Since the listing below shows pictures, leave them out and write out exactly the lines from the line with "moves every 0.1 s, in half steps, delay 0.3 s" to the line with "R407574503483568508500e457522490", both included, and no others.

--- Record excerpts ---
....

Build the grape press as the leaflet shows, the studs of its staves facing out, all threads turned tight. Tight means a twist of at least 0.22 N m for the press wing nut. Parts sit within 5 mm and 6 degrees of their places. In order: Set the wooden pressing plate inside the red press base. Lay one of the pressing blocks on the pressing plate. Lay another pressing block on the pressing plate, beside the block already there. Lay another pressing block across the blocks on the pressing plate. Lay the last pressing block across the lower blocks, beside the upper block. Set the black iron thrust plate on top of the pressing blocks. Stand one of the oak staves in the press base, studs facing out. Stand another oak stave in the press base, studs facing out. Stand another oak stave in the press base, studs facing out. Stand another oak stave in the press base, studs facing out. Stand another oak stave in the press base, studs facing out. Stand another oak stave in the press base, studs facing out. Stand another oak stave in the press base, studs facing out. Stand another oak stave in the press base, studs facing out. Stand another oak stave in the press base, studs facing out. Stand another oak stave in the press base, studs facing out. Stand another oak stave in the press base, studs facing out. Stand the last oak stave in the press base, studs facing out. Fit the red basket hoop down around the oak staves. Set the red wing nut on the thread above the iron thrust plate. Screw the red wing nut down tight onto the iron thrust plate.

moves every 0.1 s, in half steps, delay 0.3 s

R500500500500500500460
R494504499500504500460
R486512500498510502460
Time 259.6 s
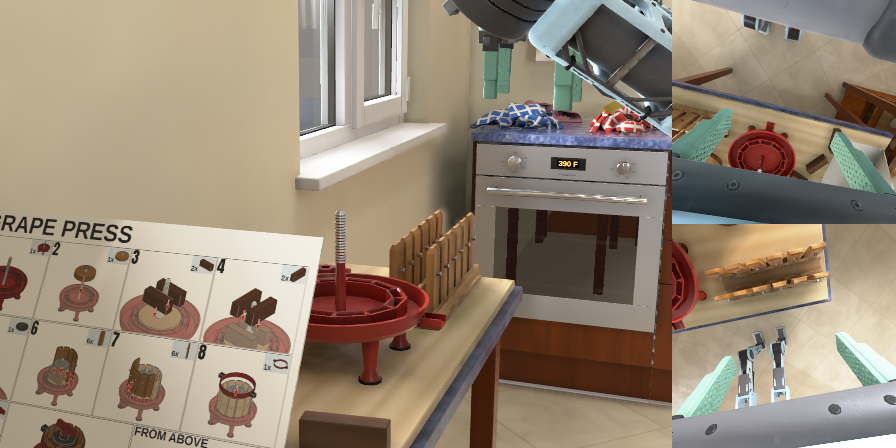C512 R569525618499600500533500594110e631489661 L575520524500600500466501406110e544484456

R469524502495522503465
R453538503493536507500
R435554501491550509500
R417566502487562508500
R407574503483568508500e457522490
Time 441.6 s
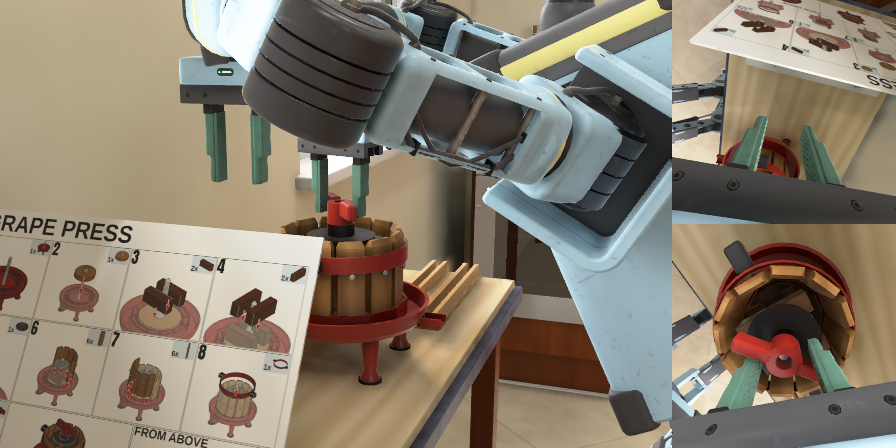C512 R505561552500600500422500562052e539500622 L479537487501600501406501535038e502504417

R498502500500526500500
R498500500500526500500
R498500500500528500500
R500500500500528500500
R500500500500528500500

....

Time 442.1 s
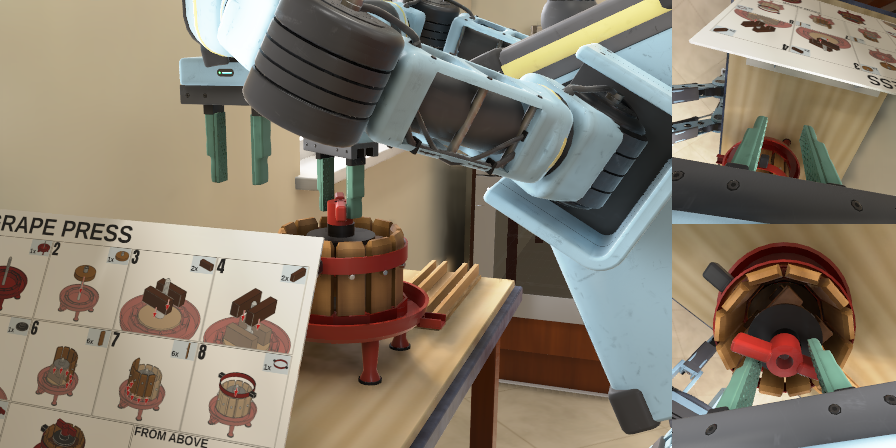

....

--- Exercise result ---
moves every 0.1 s, in half steps, delay 0.3 s

R500500500500500500460
R494504499500504500460
R486512500498510502460
Time 259.6 s
C512 R569525618499600500533500594110e631489661 L575520524500600500466501406110e544484456

R469524502495522503465
R453538503493536507500
R435554501491550509500
R417566502487562508500
R407574503483568508500e457522490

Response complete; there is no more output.